Helping Couples Plan for Their Future

Prenuptial agreements are not just for the rich. Prenuptial agreements can be useful for parties who wish to protect separate or family property that they have obtained prior to marriage, and to ensure that the separate property cannot be considered marital property for any reason if the marriage dissolves in the future. Such contracts can detail how the parties desire for property to be divided amongst themselves, how debts are to be addressed, and how alimony might be handled, along with resolving countless other issues that a court might otherwise be asked to decide upon a separation or divorce.

Prenuptial agreements are enforceable more often than not, so you should put a great deal of thought into the execution of a prenuptial agreement. For a prenuptial agreement to be enforceable, there needs to be an honest and clear financial disclosure between other parties. If you omit assets or undervalue them, you are creating an issue that your spouse can use in the future to attempt to have the agreement set aside by a judge.

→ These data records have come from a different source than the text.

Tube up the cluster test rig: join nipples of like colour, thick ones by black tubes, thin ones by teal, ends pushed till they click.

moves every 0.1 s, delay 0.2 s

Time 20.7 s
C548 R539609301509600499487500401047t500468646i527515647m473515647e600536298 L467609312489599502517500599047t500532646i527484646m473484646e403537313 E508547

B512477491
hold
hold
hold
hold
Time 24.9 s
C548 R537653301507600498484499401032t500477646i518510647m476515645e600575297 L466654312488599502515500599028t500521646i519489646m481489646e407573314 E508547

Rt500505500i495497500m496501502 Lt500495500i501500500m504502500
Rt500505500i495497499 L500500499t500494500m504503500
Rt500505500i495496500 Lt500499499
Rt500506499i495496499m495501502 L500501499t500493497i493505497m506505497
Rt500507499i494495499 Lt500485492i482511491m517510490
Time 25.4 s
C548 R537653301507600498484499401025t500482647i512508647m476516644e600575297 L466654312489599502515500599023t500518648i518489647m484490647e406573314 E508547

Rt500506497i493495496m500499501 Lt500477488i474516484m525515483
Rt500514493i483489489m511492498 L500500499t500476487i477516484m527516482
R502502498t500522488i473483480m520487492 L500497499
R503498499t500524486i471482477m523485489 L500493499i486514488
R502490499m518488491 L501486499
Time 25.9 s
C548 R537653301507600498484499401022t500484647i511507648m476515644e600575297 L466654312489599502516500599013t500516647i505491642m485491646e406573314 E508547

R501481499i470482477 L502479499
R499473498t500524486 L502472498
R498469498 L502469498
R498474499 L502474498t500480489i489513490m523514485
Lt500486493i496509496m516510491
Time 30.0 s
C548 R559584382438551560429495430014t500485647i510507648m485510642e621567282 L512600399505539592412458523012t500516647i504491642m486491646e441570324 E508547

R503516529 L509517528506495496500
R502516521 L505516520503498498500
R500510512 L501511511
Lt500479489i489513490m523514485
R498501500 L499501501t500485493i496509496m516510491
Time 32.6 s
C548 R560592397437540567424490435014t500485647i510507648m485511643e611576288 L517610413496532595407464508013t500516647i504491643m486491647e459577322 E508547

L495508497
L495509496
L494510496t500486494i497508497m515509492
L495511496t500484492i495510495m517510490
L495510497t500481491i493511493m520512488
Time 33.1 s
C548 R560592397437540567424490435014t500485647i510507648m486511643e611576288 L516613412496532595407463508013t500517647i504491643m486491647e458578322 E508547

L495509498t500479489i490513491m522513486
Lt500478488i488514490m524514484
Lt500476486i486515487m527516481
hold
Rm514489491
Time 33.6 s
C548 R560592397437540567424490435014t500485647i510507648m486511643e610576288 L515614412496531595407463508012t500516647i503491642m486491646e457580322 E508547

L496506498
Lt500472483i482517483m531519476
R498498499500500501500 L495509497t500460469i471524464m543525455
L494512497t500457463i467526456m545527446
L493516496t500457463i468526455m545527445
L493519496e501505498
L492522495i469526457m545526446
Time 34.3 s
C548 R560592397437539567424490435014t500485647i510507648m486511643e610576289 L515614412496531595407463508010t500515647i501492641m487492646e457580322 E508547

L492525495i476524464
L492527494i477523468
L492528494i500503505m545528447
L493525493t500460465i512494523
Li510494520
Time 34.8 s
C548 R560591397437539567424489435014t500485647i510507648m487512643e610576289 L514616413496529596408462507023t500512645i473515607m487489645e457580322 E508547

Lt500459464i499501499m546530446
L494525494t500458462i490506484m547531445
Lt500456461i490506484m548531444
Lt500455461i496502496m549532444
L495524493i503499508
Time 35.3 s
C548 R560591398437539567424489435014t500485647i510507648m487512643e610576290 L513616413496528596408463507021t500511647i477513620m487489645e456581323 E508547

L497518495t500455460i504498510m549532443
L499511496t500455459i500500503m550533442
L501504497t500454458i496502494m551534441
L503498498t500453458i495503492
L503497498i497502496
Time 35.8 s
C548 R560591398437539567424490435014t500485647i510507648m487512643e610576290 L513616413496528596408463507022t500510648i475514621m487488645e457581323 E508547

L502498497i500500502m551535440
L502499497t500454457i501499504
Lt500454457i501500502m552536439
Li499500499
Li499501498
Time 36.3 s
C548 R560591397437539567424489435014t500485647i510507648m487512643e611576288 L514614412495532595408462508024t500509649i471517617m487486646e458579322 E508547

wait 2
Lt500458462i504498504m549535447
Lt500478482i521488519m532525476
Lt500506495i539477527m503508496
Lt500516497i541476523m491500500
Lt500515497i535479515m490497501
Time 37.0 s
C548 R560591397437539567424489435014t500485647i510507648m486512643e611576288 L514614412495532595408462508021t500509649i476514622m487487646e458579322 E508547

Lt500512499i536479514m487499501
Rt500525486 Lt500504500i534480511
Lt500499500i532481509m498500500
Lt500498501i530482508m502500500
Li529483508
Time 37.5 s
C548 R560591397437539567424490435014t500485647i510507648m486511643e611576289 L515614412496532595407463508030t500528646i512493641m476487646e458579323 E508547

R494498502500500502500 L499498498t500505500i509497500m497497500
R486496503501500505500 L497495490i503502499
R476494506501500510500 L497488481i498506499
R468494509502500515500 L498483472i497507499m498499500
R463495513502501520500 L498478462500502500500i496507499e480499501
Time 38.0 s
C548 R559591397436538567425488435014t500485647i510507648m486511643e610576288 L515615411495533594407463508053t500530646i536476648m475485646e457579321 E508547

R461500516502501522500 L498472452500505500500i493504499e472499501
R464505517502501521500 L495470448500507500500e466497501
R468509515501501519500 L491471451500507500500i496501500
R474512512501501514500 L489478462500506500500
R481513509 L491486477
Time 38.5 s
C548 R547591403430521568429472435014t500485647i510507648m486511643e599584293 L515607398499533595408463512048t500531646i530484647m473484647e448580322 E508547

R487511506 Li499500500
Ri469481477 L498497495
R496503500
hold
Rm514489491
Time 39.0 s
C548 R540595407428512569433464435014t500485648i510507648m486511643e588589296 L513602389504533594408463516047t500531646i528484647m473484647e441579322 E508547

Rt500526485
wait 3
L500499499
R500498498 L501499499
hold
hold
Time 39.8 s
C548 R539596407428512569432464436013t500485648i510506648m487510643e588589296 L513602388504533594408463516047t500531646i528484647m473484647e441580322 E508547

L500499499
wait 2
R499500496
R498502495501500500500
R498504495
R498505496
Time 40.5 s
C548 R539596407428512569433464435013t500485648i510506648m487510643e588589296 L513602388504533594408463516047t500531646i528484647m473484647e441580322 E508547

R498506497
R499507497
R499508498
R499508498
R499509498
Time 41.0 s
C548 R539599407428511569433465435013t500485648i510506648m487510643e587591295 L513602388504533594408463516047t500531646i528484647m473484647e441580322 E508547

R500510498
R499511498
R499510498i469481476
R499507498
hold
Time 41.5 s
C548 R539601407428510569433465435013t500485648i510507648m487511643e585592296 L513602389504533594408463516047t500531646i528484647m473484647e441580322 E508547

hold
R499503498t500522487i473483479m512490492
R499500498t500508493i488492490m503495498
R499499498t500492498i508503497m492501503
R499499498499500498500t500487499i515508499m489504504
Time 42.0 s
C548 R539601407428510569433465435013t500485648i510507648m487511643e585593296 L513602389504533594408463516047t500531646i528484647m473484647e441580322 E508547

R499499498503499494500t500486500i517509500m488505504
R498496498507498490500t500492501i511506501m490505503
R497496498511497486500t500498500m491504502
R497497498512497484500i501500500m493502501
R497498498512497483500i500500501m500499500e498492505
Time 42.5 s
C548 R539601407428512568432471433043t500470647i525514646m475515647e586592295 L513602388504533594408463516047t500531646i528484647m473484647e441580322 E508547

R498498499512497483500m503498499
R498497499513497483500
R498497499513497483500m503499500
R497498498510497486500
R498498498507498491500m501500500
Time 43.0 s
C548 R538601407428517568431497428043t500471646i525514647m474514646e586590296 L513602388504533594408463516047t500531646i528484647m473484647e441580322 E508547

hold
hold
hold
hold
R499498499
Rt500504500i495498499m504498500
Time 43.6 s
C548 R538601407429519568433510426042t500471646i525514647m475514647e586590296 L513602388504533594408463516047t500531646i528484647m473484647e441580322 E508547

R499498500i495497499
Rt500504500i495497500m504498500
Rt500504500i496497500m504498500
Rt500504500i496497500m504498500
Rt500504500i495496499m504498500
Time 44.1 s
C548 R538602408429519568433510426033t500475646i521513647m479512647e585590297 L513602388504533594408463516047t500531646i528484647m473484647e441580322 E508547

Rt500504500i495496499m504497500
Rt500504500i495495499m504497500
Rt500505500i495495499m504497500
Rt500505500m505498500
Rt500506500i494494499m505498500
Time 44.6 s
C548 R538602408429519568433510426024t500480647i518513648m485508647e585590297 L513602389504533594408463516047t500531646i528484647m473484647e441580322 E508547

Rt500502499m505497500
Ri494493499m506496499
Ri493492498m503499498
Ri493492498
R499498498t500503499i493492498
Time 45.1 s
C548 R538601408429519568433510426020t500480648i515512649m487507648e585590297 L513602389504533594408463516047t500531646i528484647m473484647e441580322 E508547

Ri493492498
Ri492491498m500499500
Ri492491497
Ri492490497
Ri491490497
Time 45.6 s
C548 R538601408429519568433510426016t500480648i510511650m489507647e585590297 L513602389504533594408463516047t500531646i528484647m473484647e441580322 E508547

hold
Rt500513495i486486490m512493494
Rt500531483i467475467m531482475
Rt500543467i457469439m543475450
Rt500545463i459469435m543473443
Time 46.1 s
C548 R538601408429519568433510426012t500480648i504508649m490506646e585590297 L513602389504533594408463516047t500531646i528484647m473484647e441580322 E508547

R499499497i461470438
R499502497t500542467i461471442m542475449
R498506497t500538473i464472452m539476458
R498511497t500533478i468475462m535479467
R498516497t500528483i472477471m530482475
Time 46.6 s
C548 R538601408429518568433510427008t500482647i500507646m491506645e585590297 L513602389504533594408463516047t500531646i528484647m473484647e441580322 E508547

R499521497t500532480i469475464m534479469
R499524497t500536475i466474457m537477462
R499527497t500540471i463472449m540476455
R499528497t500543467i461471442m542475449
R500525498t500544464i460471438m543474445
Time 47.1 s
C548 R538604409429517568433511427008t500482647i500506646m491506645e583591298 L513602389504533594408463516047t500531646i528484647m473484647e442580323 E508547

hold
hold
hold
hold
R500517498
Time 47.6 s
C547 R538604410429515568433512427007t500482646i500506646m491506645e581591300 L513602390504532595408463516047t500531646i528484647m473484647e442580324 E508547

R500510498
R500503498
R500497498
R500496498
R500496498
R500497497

The relevant facts considered by a court when determining whether a prenuptial agreement is unenforceable can include:

  • If the agreement was obtained through fraudulent means, including not fully disclosing financial assets, threats, or a mistake
  • If the agreement so heavily favors one party that a reasonable person would not agree to it
  • If the circumstances have changed so drastically since the agreement was made that its enforcement would now be unreasonable

Your spouse needs to have independent representation when signing a prenuptial agreement. It can be unwise to choose the attorney your future spouse hires to review the agreement. In the long term, selecting your fiancé’s attorney could hurt you if your spouse later attempts to have the agreement set aside by a judge. You should hire a family law attorney to draft and review a prenuptial agreement.

Often, future spouses use their family business attorney or a non-family law attorney to draft the agreement. Since a family court will interpret the agreement in the future if it becomes necessary, you should use an experienced South Carolina family law attorney to prepare your agreement to make sure it can be interpreted as you expect.

The further in advance of a wedding that an agreement is discussed, negotiated, and prepared, the more likely it is that everyone will have enough time to either negotiate the details or call off the wedding. Waiting too close to the wedding to sign the prenuptial agreement may cause the other party to later say that he or she signed the agreement under duress. If it is important for you to sign a prenuptial agreement with your spouse, then you need to marry someone who understands why it is necessary, and who is willing to actively participate in drafting and negotiating an agreement.

A future spouse should never allow him or herself to be bullied or sweet-talked into signing a premarital agreement. He or she should hire a trusted attorney to review the document. If your future spouse wants the agreement signed, ask them to provide the funds for you to retain an attorney to represent you.

Do not sign anything before your attorney reviews it. It could be a good idea to cancel or postpone the wedding to make sure your agreement is reviewed. A prenuptial agreement is a document every future spouse should consider and approach without dread. Consideration of a prenuptial agreement gives couples an opportunity to discuss issues that they have probably never discussed, such as their thoughts on finances and divorce. It could be very beneficial to your future marriage for both spouses to learn how similarly or differently they feel regarding issues such as money management, savings, double income families, and other sensitive topics that are rarely discussed when dating.